Magnetic toner particles have recently found application in the development of electrostatographic images as single component developers. Single component magnetic developers are particularly applicable in small copiers where size constraints are an important aspect. In some applications, the toner particles are field dependent, that is they are capable of acting as conductors under high electrical fields and capable of acting as insulators under low electric fields. This permits the development of the latent electrostatic image by induction and the transfer to plain paper by electrostatic techniques.
It has been learned through experimentation that the toner particles should have a concentration of magnetic particles of from about 50 to about 60 percent by weight.
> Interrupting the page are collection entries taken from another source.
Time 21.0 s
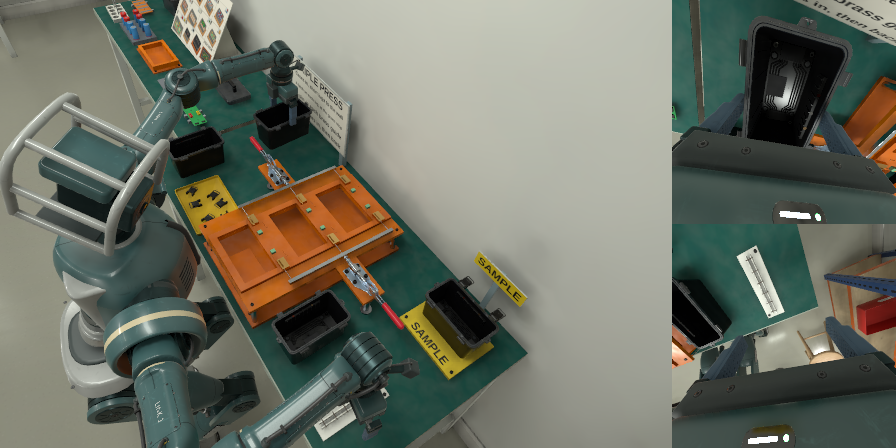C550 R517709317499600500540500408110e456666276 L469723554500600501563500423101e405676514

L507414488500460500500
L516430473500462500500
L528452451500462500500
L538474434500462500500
Toner particles with such high magnetic particle concentration can be obtained by bulk methods and by spray drying methods. In the bulk method of preparation the magnetic particles and the polymer are blended together by any suitable technique including, for example, mastication on a rubber mill, in Banbury mixers, and the like with subsequent particle size reduction of the bulk material to a suitable size for use as toner. One disadvantage of this technique is that the particle size of the toner is not uniform, thus, classification methods are required in order to achieve a toner composition of uniform particle size.
Spray drying techniques are conducted by dissolving a suitable polymer in a solvent to which is added the proper quantity of magnetic pigment. Subsequently, toner particles are formed by spray drying the solution to achieve toner size spherical particles. This technique is capable of achieving magnetic toner particles having the suitable concentration of magnetic material contained therein however it is generally a rather expensive process and has not found commercial acceptance because of this reason.
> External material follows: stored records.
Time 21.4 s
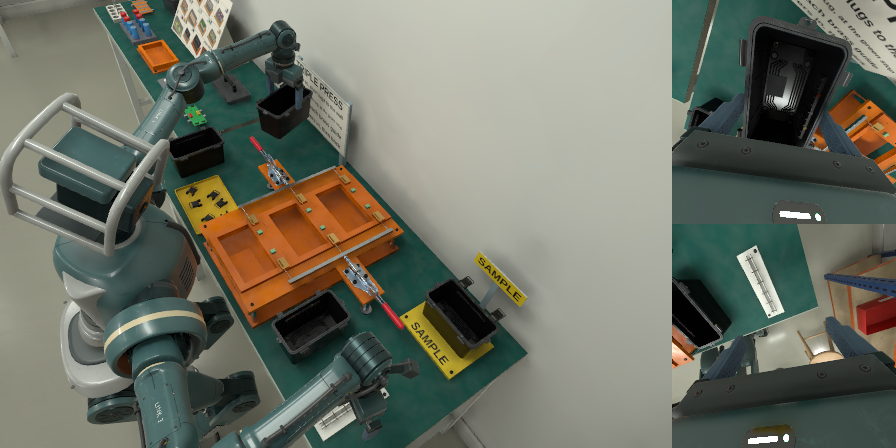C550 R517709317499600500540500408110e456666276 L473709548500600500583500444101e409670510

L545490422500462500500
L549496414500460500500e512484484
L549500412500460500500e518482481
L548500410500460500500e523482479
A third method of preparing toner particles has been termed the dispersion polymerization method. In this technique, the magnetic particles are first mixed with monomer together with a reaction initiator and subsequently this mixture is suspended in an aqueous medium in which the reaction takes place within each particle resulting in the formation of toner size particles which are then removed from the aqueous medium by conventional techniques. A problem that exists with this technique is that the maximum concentration of magnetic particles in the completed toner particles is from about 40 to about 45 percent by weight. This is not the optimum percentage for use in single component magnetic developing methods.
It is desirable, however, to utilize dispersion polymerization methods for the preparation of single component magnetic developer because of its low cost, narrow resulting toner particle size distribution and the reduced number of processing steps employed.
It would, therefore, be desirable to provide single component magnetic developer particles containing greater than 45 percent magnetic particles by weight by a dispersion polymerization method in order that the inherent advantages of the dispersion polymerization method can be obtained.
The invention herein is to prepare a suspension of the discontinuous phase in an aqueous or continuous phase wherein the droplets of the discontinuous phase contain a vinyl monomer, a polymerization initiator, magnetic particles and a solvent for the monomer. The continuous phase contains water and a suspension stabilizing agent. The discontinuous phase and the continuous phase are mixed in a manner to achieve toner size droplets of the discontinuous phase in the continuous phase. The solvent for the monomers is next removed from the discontinuous phase and polymerization of the monomers present in the discontinuous phase is brought about to achieve toner size particles which are subsequently recovered.
In preparation of the discontinuous phase, all of the components thereof may be mixed together in a single mixing step or the monomer may be dissolved initially in the solvent therefore and subsequently the magnetic material and the polymerization initiator added thereto. This system which makes up the discontinuous phase is then agitated in order to bring about uniform dispersion of the various components thereof. The discontinuous phase is rapidly agitated with the continuous phase by suitable techniques such as a high shear mixer including a Waring Blender equipped with a Polytron head in order to size the droplets of the discontinuous phase to that desired for the toner particles. It is preferred that the toner particles have a size of from about 5 to about 35 microns and most preferably from about 5 to about 15 microns.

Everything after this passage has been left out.